Ki Tanu Metir tersenyum. Dilihatnya mata Swandaru selalu memandanginya. Dari pandangan mata itu Ki Tanu Metir melihat kepercayaan yang mulai tumbuh didalam hati Swandaru. Namun kepercayaan itu belum cukup meyakinkannya, bahwa Ki Tanu Metir benar-benar memiliki kelebihan seperti yang dikatakan oleh Agung Sedayu. Sebenarnyalah bahwa Swandarupun belum pernah melihat kelebihan Ki Tambak Wedi dari orang lain. Tetapi Swandaru telah mempercayainya. Ia percaya karena ia melihat kelebihan Sidanti, murid Ki Tambak Wedi itu, selain setiap orang menyebutnya sebagai seorang yang paling ditakuti disekitar gunung Merapi. Swandaru percaya karena hampir setiap mulut telah mengucapkannya. Sedang Ki Tanu Metir adalah seorang yang sama sekali tak dikenal sebelumnya.
Ki Tanu Metir menyadari keadaan itu. Ketenaran seseorang berpengaruh juga bagi kepercayaan orang lain terhadapnya. Meskipun ketenaran belum tentu menunjukkan ukuran sebenarnya dari seseorang. Namun Ki Tanu Metir tidak mengingkari pendapat itu. Karena itu, maka ia masih harus mendapatkan kepercayaan lebih banyak lagi dari calon muridnya itu.
Namun setiap ia akan mulai, maka keragu-raguannya tumbuh kembali didadanya. Permainan yang manakah yang sepantasnya dipertunjukan. Apakah ia mengajak saja Agung Sedayu atau Widura bertempur atau berdua bersama-sama. Tetapi Ki Tanu Metir akan tetap merasakan kebimbangan Swandaru seandainya Swandaru merasa bahwa Widura dan Agung Sedayu telah bersama-sama bersetuju. Kalau demikian, maka sebaiknya Swandaru itu sendiri yang melakukannya.
Tetapi sudah tentu, bahwa permainan itu tidak harus merupakan perkelahian. karena itu, maka berkatalah Ki Tanu Metir kepada Swandaru “Kau telah melihat pameran dengan kekuatan ngger. Tetapi tidak selalu bahwa kelebihan kekuatan pada seseorang akan dapat menyelamatkannya dari orang lain yang lebih lemah daripadanya. Kesempatan kelincahan seseorang juga akan turut menentukannya. Nah, sekarang marilah kita melihat, apakah kita cukup memiliki kelincahan”
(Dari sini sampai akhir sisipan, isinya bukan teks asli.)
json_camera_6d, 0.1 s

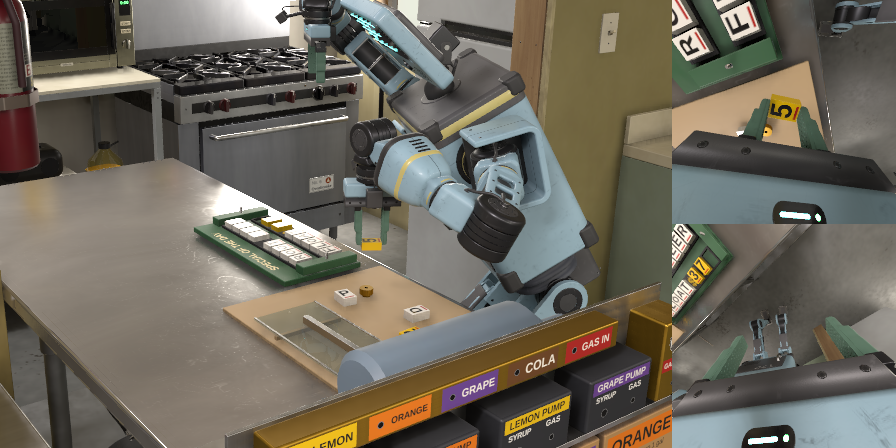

Sebelum menjawab, maka Ki Tanu Metir itu kemudian mencari beberapa buah batu. Batu itupun kemudian diletakkannya dalam sebuah lingkaran yang tidak terlalu besar. Kemudian katanya kepada Swandaru “Nah, marilah kita bermain kejar-kejaran. Apakah angger Swandaru mampu menyentuh aku didalam lingkaran ini? Kalau aku meloncat terlalu jauh keluar lingkaran atau apabila angger Swandaru berhasil menyentuh tubuhku, maka aku telah angger kalahkan”
Swandaru mengerutkan keningnya. Permaian ini adalah permainan anak-anak saja nampaknya. Karena itu maka ia menjadi ragu-ragu. Sehingga Ki Tanu Metir itu mendesaknya “Marilah ngger. Kejarlah aku”
Swandaru menarik nafas. Meskipun demikian dicobanya juga untuk menyentuh Ki Tanu Metir didalam lingkaran itu. Mula-mula ia merasa bahwa Ki Tanu Metir terlalu menganggap dirinya sebagai anak-anak. Karena itu maka dilakukannya permintaan Ki Tanu Metir itu dengan segan-segan. Ia berjalan saja mendekati orang tua itu, dan dengan loncatan-loncatan dicobanya menyentuh tubuhnya. Tetapi semakin lama Swandaru itupun menjadi semakin jengkel. Telah berkali-kali ia mencobanya, tetapi setiap kali orang tua itu selalu menghindarinya. Karena itu semakin lama Swandaru menjadi semakin bernafsu. Lingkaran itu tidak terlalu lebar. Ia tinggal mengejar dan menyentuh tanpa takut-takut untuk mendapat serangan atau apapun dari orang tua itu. Tetapi ia tidak pernah berhasil. Semakin cepat ia bergerak, maka orang tua itu menjadi semakin cepat pula. sekali-sekali merunduk, namun disaat yang lain meloncat tinggi-tinggi. Bahkan ketika Swandaru telah benar-benar kehilangan kesabarannya, dan dengan sepenuh tenaganya ia mengejarnya, maka Ki Tanu Metir itu benar-benar telah membingungkannya. Sekali-sekali ia bahkan kehilangan orang tua itu. Baru ketika orang tua itu memanggilnya, disadarinya, bahwa orang tua itu telah berada dibelakangnya.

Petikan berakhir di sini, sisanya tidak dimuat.